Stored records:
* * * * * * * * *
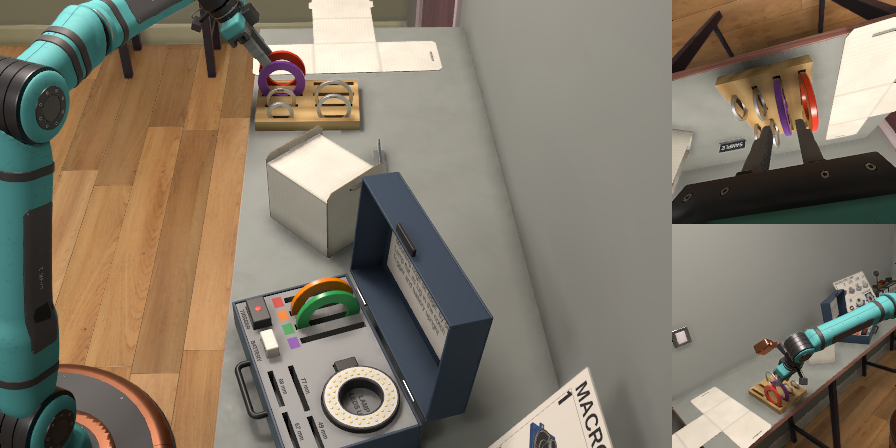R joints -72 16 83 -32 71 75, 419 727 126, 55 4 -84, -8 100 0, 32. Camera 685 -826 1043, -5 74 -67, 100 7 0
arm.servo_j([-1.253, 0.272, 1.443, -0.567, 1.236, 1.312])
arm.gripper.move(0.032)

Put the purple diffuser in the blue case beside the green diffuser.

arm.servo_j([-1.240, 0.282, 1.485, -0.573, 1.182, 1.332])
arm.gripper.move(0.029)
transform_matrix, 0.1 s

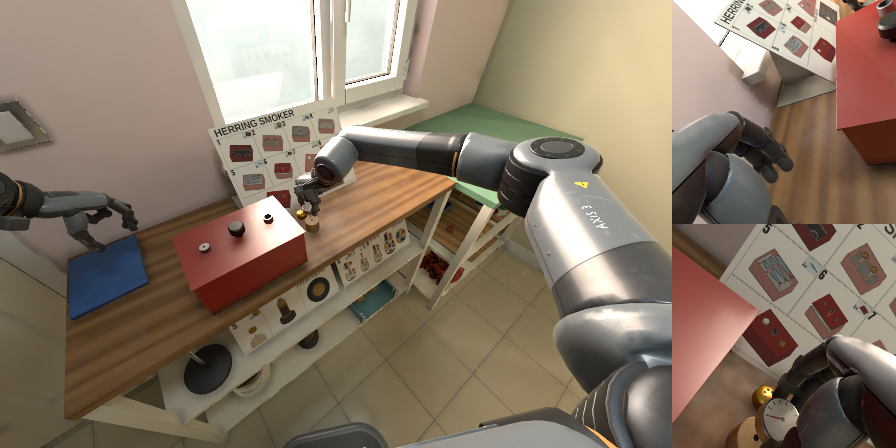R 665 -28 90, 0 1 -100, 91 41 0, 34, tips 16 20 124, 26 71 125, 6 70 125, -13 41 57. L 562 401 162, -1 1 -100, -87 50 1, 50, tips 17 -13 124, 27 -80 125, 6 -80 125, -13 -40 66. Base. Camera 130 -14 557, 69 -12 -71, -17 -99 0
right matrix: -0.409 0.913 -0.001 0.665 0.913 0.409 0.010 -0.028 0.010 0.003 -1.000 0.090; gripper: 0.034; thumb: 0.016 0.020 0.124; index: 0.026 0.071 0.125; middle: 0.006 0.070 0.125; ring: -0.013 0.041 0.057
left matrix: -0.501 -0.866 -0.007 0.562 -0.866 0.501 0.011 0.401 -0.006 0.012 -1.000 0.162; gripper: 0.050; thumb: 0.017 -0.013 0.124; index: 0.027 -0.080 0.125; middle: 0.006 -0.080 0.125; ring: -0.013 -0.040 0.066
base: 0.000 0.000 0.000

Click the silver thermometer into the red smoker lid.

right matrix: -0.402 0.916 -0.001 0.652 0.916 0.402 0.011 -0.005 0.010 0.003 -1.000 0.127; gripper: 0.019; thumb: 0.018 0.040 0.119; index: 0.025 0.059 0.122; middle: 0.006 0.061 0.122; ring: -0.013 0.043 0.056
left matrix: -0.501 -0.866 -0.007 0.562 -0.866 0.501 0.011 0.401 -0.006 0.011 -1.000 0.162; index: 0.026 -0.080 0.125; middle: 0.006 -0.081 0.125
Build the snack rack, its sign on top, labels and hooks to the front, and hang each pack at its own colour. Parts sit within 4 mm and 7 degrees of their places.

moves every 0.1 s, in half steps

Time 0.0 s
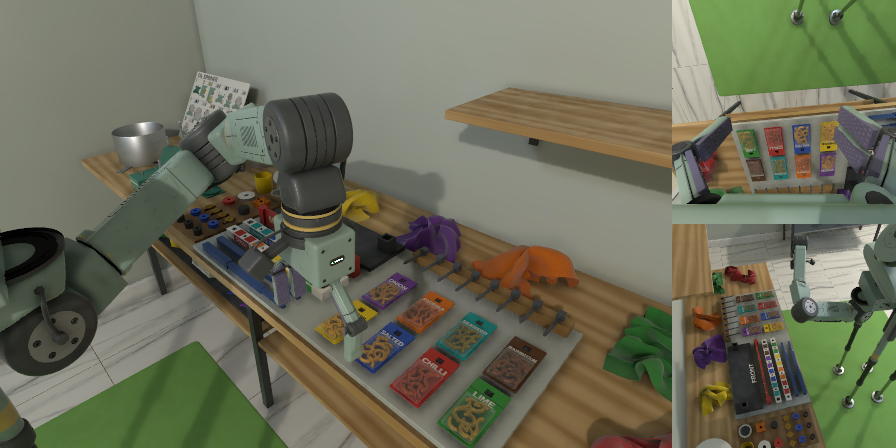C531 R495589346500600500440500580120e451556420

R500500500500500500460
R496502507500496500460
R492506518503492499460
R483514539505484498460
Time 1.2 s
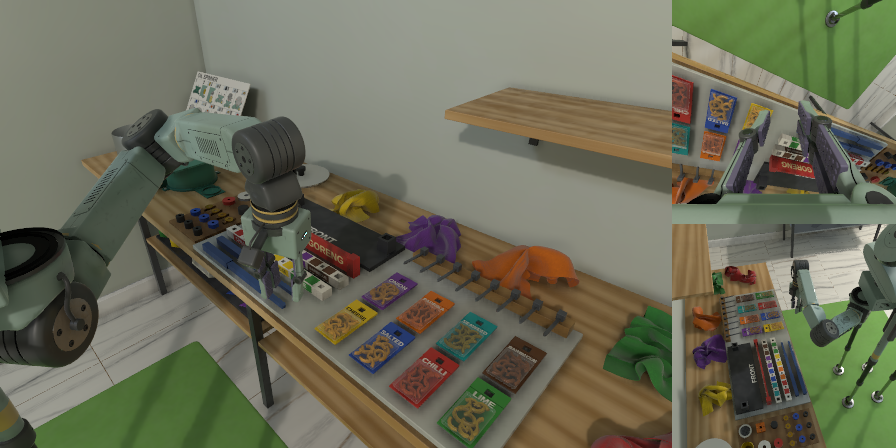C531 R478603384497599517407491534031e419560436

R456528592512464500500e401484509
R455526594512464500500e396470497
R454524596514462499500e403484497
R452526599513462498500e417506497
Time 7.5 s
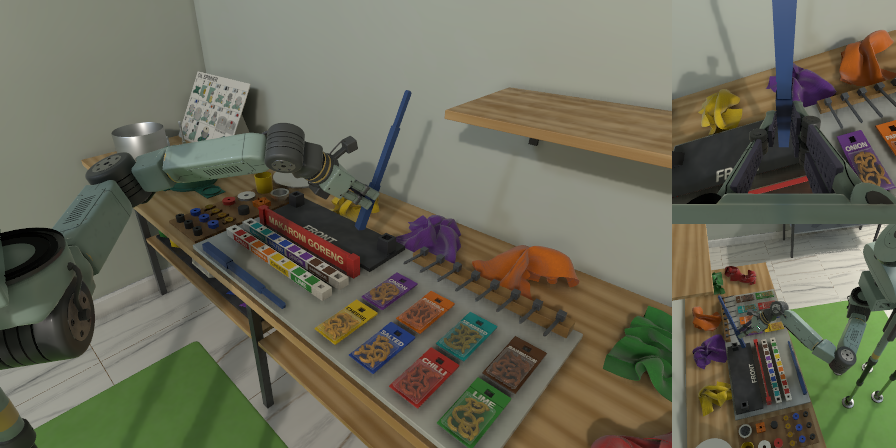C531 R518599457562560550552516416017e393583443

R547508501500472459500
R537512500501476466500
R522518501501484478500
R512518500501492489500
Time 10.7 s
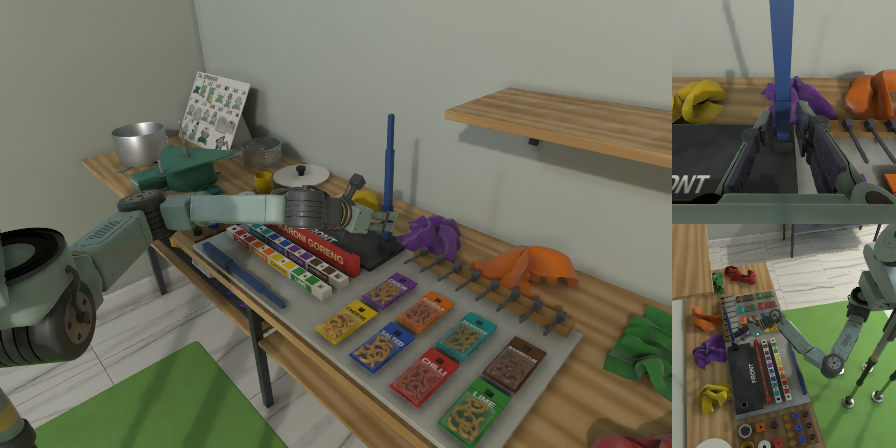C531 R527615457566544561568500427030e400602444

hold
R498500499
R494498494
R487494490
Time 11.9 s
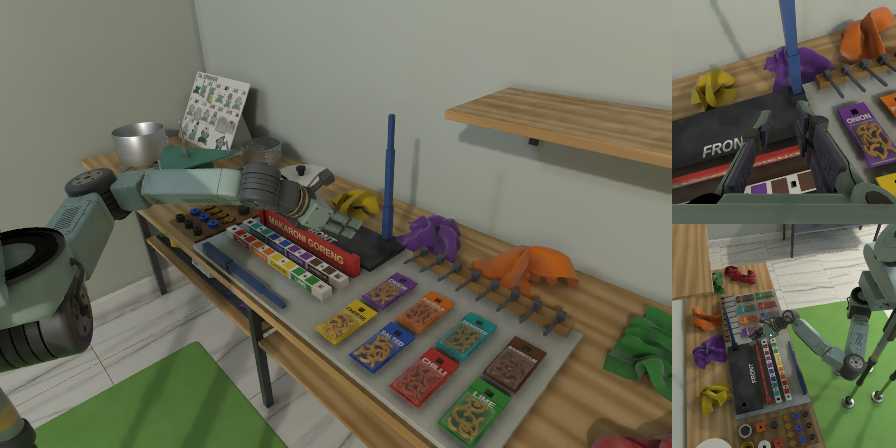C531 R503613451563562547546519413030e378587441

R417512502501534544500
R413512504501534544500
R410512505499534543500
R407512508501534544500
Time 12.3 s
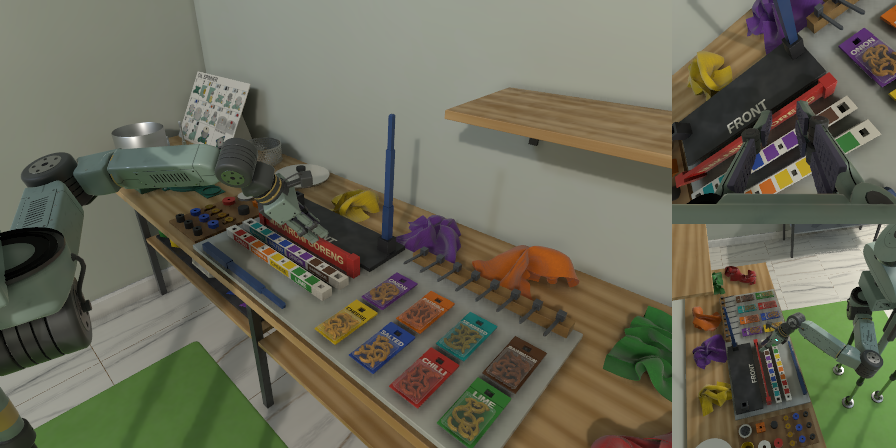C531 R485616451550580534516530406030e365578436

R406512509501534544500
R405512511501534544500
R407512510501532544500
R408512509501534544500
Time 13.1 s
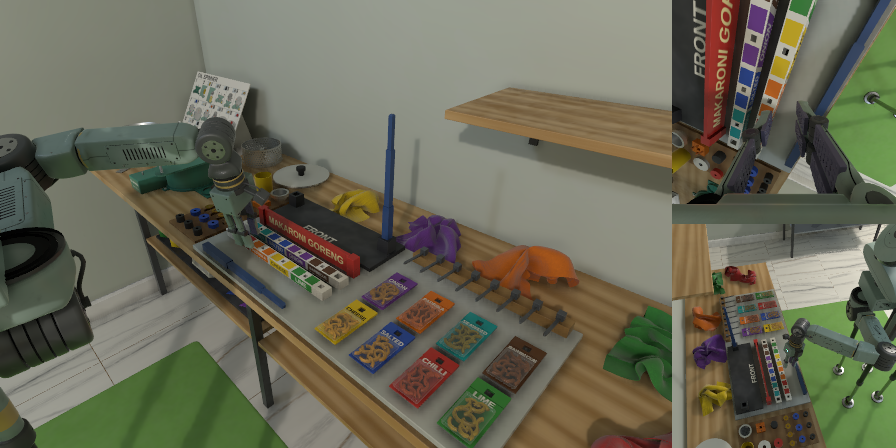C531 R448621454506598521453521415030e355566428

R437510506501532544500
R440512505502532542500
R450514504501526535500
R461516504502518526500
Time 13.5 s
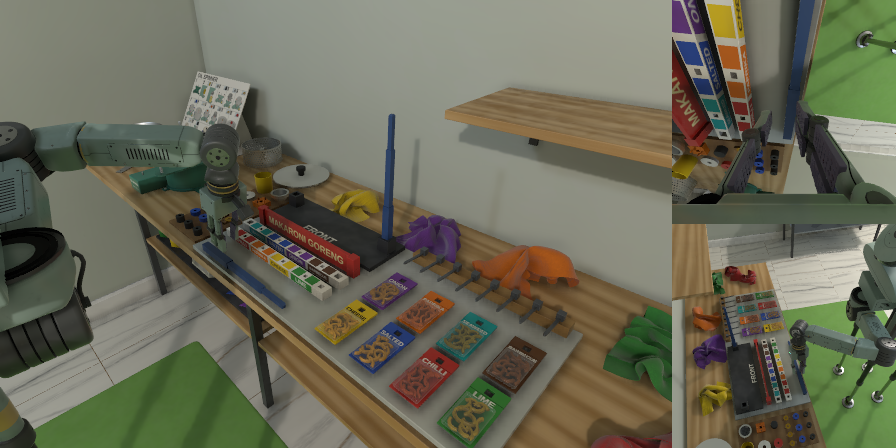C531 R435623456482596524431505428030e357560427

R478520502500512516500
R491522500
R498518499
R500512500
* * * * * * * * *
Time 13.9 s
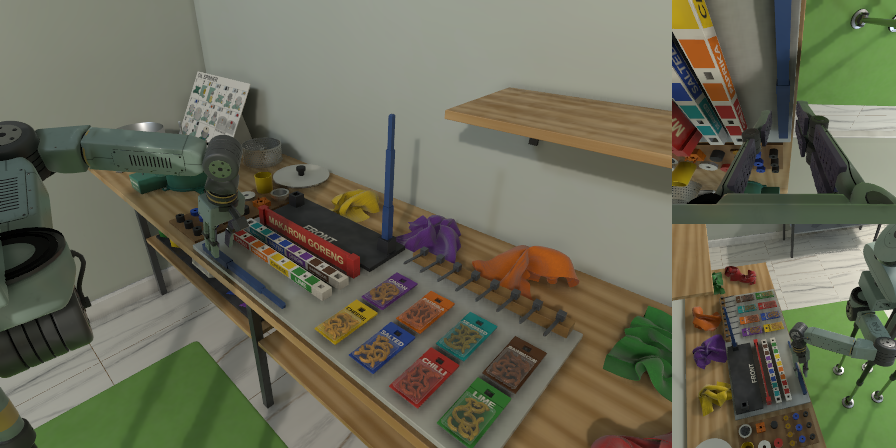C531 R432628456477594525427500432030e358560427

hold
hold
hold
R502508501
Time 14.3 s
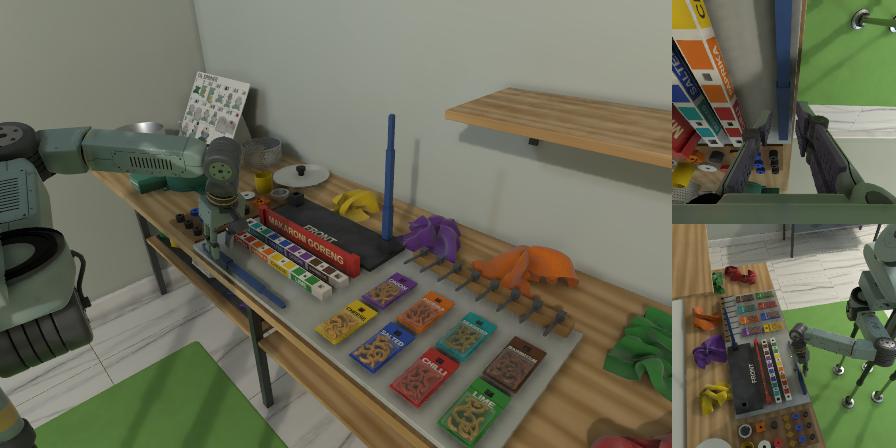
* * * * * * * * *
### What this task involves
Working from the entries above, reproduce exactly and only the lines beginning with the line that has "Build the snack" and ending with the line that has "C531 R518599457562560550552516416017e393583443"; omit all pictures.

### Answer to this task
Build the snack rack, its sign on top, labels and hooks to the front, and hang each pack at its own colour. Parts sit within 4 mm and 7 degrees of their places.

moves every 0.1 s, in half steps

Time 0.0 s
C531 R495589346500600500440500580120e451556420

R500500500500500500460
R496502507500496500460
R492506518503492499460
R483514539505484498460
Time 1.2 s
C531 R478603384497599517407491534031e419560436

R456528592512464500500e401484509
R455526594512464500500e396470497
R454524596514462499500e403484497
R452526599513462498500e417506497
Time 7.5 s
C531 R518599457562560550552516416017e393583443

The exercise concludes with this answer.